Would an ordinary citizen be subjected to swift police action for comparable speech? That question lurks beneath the petition. The Supreme Court’s response was to ask the petitioners to move the high court and to request the latter to hear the matter expeditiously. Expedition is welcome. But expedition is not engagement.
Article 32 was designed precisely for moments when the violation of fundamental rights demands direct recourse to the highest court. It was meant to be a shield against state excess. If the Court treats Article 32 as a remedy to be “discouraged,” it alters its character. The right remains in the text, but its force diminishes in practice.
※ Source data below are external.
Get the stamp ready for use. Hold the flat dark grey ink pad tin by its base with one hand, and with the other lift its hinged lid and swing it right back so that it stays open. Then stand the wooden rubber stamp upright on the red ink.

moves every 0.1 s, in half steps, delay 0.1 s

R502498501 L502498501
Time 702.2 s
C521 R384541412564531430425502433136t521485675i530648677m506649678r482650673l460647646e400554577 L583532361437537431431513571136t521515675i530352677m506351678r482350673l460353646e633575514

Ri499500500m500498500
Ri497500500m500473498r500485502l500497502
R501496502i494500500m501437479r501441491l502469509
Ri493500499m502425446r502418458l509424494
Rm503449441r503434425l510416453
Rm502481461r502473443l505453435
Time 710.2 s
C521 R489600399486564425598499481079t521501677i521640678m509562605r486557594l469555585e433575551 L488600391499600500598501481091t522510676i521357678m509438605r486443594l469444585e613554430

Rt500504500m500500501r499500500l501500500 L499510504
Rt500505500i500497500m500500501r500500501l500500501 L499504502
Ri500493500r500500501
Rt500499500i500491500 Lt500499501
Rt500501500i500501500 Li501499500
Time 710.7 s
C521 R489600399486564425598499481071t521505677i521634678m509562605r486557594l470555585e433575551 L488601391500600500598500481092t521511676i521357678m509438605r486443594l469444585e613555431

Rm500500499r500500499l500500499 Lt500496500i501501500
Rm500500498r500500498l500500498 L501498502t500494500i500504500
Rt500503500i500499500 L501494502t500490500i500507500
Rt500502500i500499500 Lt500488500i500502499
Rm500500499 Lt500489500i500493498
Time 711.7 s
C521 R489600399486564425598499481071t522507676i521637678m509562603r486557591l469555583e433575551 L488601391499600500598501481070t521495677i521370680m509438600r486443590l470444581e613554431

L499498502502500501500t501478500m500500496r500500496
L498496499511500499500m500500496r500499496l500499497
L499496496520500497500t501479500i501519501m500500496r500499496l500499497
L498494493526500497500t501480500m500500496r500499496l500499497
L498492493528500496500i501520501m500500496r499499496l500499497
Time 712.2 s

The Court understood this in its early years. When objections arose that petitioners should first move the high courts, the Supreme Court made it clear that it could not refuse to entertain applications seeking protection against fundamental rights. It recognised that Article 32 was itself a fundamental right. Over time, the tone has changed. The Court now speaks of discouragement. It asks why the high court was not approached. It treats direct invocation of Article 32 as an exception rather than a norm.
Perhaps the pressure of arrears explains this shift. The docket is heavy. The institution is strained. But constitutional guarantees do not recede when the workload increases. If anything, they matter more when the political temperature rises. Cases involving allegations against powerful political actors are not routine service disputes. They implicate democratic accountability. They test the resilience of institutions.
In such moments, symbolism matters. When the Supreme Court hears a petition against a sitting CM, it affirms that no office is above constitutional scrutiny. When it declines to hear it, even politely, the signal is more muted. This is not a plea for judicial activism. It is a plea for judicial responsibility. The Court need not grant relief. It need not order an FIR. It need not pronounce on guilt. But it should hear the matter. It should examine the allegations. It should give reasons. Avoidance erodes confidence faster than an adverse ruling.
The meme about the floodwaters was funny because it imagined the Court speaking to water like King Canute. But floodwaters do not have fundamental rights. Citizens do. When citizens allege that those in power have targeted a vulnerable community, and that the law has failed to respond, they knock on the Court’s door invoking a constitutional promise.
Article 32 does not say, “Subject to convenience.” It does not say, “After exhausting other forums.” It says the right to move the Supreme Court is guaranteed. If that guarantee becomes conditional in practice, we must ask what remains of its original force. The Supreme Court stands at the apex not merely to correct errors, but to embody constitutional assurance as a sentinel on the qui vive. The framers of the Constitution did not design Article 32 as a procedural maze. They designed it as a direct path.
Last year, the floodwaters stopped at the gates. The meme imagined them being turned away. This year, petitioners alleging hate speech by a CM have been told to go elsewhere first. The Constitution deserves better than a punchline.